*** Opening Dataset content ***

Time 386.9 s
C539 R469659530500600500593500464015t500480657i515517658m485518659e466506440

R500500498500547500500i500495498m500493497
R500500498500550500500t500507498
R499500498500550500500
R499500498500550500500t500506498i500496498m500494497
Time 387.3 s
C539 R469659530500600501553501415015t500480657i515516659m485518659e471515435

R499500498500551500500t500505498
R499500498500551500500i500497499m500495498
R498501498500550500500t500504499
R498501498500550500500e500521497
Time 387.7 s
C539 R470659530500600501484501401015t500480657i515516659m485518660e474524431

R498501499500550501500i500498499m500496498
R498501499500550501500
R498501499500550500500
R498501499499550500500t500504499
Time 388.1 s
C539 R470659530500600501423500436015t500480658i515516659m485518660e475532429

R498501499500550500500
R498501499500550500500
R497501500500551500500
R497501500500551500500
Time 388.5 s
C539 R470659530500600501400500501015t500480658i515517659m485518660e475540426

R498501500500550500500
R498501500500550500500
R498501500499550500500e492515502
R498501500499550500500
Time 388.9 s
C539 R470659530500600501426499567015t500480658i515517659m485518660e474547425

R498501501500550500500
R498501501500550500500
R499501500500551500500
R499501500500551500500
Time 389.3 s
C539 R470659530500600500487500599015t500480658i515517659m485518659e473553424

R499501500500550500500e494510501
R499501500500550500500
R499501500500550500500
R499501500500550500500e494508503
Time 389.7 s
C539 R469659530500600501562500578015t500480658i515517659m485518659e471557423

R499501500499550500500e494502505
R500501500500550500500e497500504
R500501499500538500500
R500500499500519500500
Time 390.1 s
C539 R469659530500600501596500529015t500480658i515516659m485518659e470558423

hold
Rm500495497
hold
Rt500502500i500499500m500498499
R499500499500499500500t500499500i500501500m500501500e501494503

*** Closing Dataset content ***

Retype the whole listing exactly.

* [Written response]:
Time 386.9 s
C539 R469659530500600500593500464015t500480657i515517658m485518659e466506440

R500500498500547500500i500495498m500493497
R500500498500550500500t500507498
R499500498500550500500
R499500498500550500500t500506498i500496498m500494497
Time 387.3 s
C539 R469659530500600501553501415015t500480657i515516659m485518659e471515435

R499500498500551500500t500505498
R499500498500551500500i500497499m500495498
R498501498500550500500t500504499
R498501498500550500500e500521497
Time 387.7 s
C539 R470659530500600501484501401015t500480657i515516659m485518660e474524431

R498501499500550501500i500498499m500496498
R498501499500550501500
R498501499500550500500
R498501499499550500500t500504499
Time 388.1 s
C539 R470659530500600501423500436015t500480658i515516659m485518660e475532429

R498501499500550500500
R498501499500550500500
R497501500500551500500
R497501500500551500500
Time 388.5 s
C539 R470659530500600501400500501015t500480658i515517659m485518660e475540426

R498501500500550500500
R498501500500550500500
R498501500499550500500e492515502
R498501500499550500500
Time 388.9 s
C539 R470659530500600501426499567015t500480658i515517659m485518660e474547425

R498501501500550500500
R498501501500550500500
R499501500500551500500
R499501500500551500500
Time 389.3 s
C539 R470659530500600500487500599015t500480658i515517659m485518659e473553424

R499501500500550500500e494510501
R499501500500550500500
R499501500500550500500
R499501500500550500500e494508503
Time 389.7 s
C539 R469659530500600501562500578015t500480658i515517659m485518659e471557423

R499501500499550500500e494502505
R500501500500550500500e497500504
R500501499500538500500
R500500499500519500500
Time 390.1 s
C539 R469659530500600501596500529015t500480658i515516659m485518659e470558423

hold
Rm500495497
hold
Rt500502500i500499500m500498499
R499500499500499500500t500499500i500501500m500501500e501494503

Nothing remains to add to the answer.